The interpretive choice. Each line item above is expressed as "X% additional energy input." That phrase admits two readings. Under the conservative (multiplicative) reading, each percentage represents a fractional increase in the operator's currently-metered energy input — so "5% winter heating" means 5% more energy in than the operator counts. Under the aggressive (additive-to-output) reading, each percentage represents energy consumed as a share of gross energy output, added directly to the input side of the ratio. Both are used in the EROI literature depending on context; boundary analyses that track industry-wide invisible inputs more often use the second. The summary waterfall in this document implicitly uses the second. The two readings bracket the real answer.
| Step | Mining (start 5:1) | SAGD (start 4:1) |
|---|---|---|
| Published EROI → implied energy input share | 20% of gross output | 25% of gross output |
| Contractor/subcontractor subtotal (winter heat 4%, gensets 3%, heavy equipment 1.5%, light vehicle 3%, worker transport 1.5%, camps 2.5%, aviation 0.75%, roads 1.5%) → midpoint 17.75% | — | — |
| Diluent loop midpoint | 7.5% | |
| Full downstream refining to usable fuel midpoint | 20% | |
| Decommissioning + embodied materials midpoint | 10.5% | |
| Total additional input (midpoint) | ~55.75% | |
| Conservative reading: new input = 20% × 1.5575 = 31.15% (mining); 25% × 1.5575 = 38.94% (SAGD) | ~3.2:1 | ~2.6:1 |
| Aggressive reading: new input = 20% + 55.75% = 75.75% (mining); 25% + 55.75% = 80.75% (SAGD) | ~1.3:1 | ~1.2:1 |
| Defensible central estimate (geometric mean of the two readings) | ~2.0:1 | ~1.8:1 |
What this shows. The summary waterfall's headline figure of 2–2.5:1 mining and 1.5–2:1 SAGD sits closer to the aggressive reading than the conservative one. Under the conservative reading alone, the full-system collapse is more modest — but still drops mining from 5:1 to roughly 3:1, and SAGD from 4:1 to roughly 2.5:1. Both of those conservative endpoints are already below the ~10–12:1 civilization threshold established by Hall, Lambert & Balogh. The qualitative conclusion — that honest boundary accounting places the oil sands below civilization-sustaining EROI — is robust to the interpretive choice. The specific numeric endpoints are not.

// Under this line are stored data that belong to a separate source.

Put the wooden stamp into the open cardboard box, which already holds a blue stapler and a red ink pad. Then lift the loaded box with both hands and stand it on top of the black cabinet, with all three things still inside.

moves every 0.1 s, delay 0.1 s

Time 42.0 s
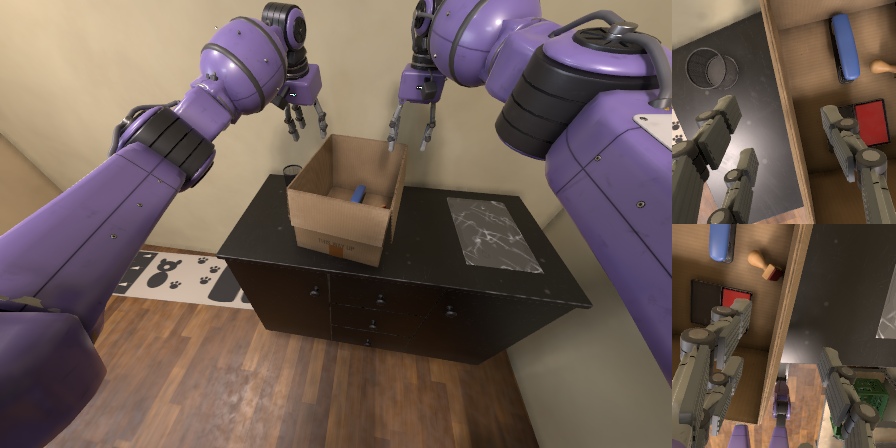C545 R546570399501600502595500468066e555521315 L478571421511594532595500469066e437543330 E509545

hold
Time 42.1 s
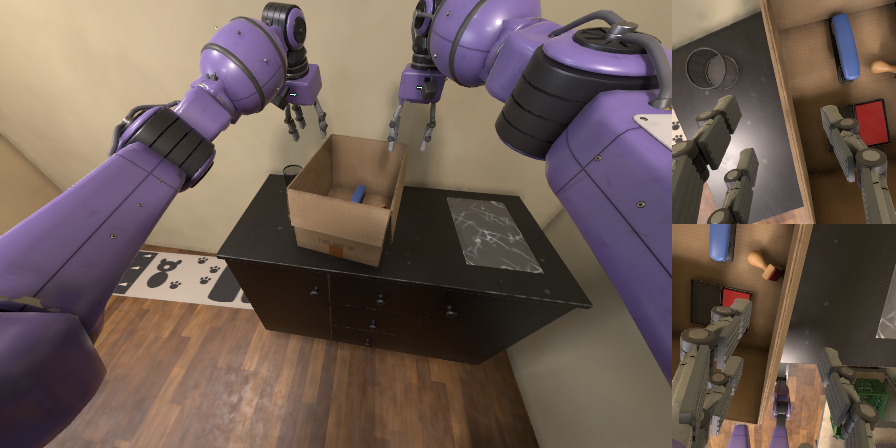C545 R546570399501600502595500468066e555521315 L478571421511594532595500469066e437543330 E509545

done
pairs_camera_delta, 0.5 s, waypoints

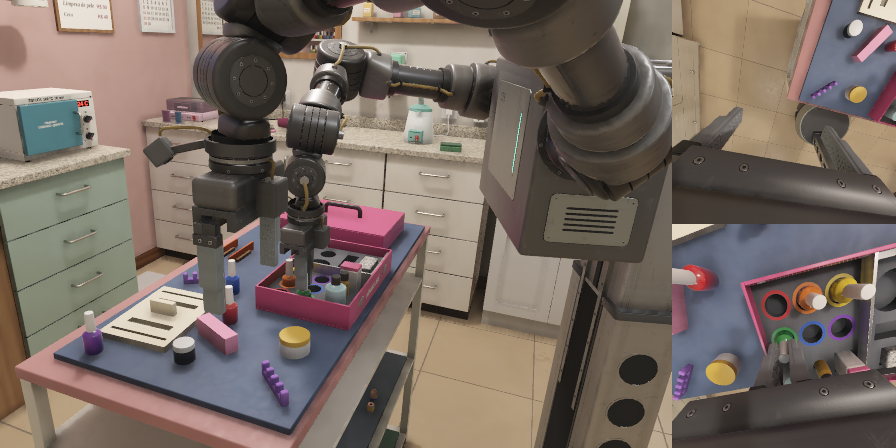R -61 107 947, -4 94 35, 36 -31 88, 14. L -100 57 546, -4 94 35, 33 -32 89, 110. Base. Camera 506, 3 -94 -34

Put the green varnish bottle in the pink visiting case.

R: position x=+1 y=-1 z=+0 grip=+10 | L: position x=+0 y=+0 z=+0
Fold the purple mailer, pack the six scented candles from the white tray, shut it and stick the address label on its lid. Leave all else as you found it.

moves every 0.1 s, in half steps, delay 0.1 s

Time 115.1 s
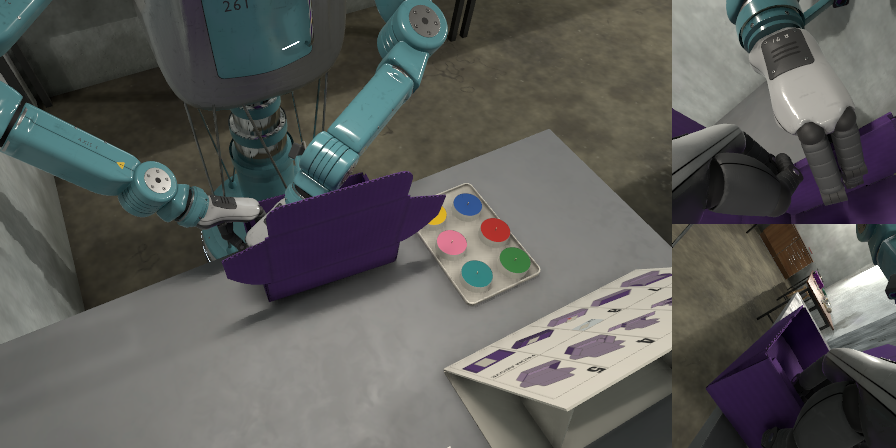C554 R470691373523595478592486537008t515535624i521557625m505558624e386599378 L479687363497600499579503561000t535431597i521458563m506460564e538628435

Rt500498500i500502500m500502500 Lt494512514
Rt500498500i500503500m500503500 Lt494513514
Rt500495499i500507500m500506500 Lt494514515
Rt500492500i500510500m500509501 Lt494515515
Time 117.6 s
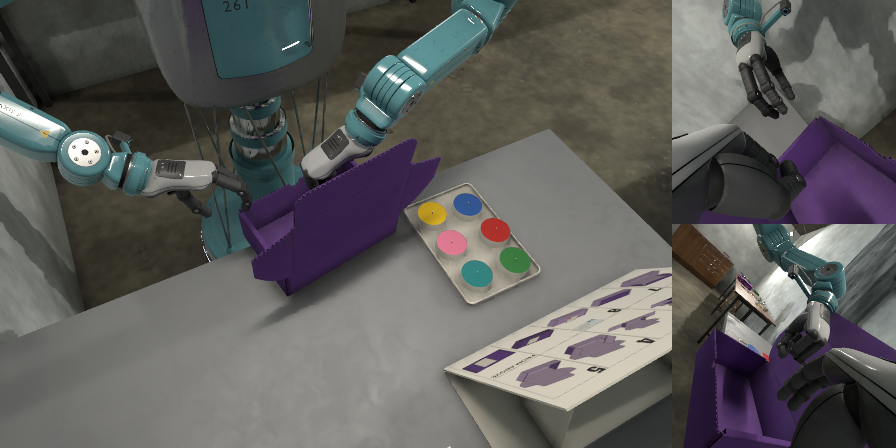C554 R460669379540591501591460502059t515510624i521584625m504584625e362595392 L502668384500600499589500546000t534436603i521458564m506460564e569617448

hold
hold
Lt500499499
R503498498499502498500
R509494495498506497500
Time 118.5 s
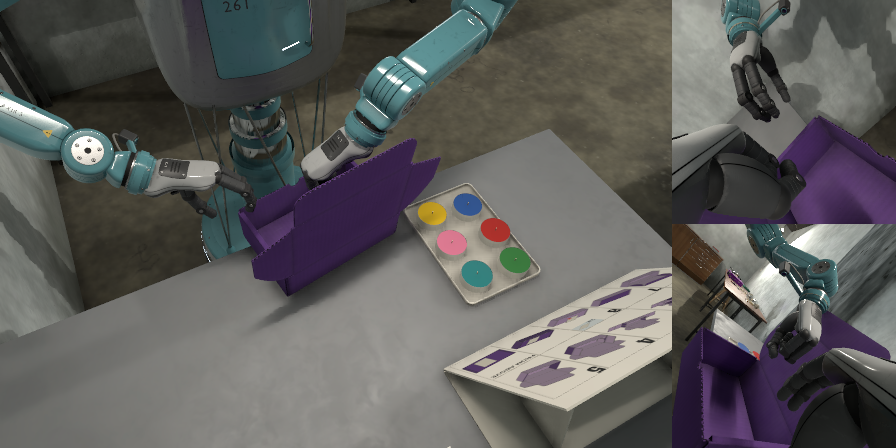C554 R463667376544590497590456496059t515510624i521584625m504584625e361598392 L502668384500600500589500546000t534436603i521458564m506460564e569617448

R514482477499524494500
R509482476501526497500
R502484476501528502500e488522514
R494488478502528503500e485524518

Further complications not captured above. First, all energy is treated as thermodynamically equivalent. In reality the oil sands convert premium natural gas into lower-grade bitumen; energy-quality weighting (the "exergy" correction in the biophysical economics literature) pushes every number further toward unity regardless of reading. Second, the estimates compound: contractor fuel is embedded in the diluent loop, which is embedded in refining, which is embedded in decommissioning. Double-counting is possible and has been kept modest here, but the direction of bias is toward overstating EROI, not understating it. Third, the percentage ranges in the section above are the author's estimates from 20 years in the field, cross-referenced with Guay-Boutet's published boundary analysis; they are ranges, not measurements. A formal boundary study with industry cooperation would tighten them — and it has never been conducted.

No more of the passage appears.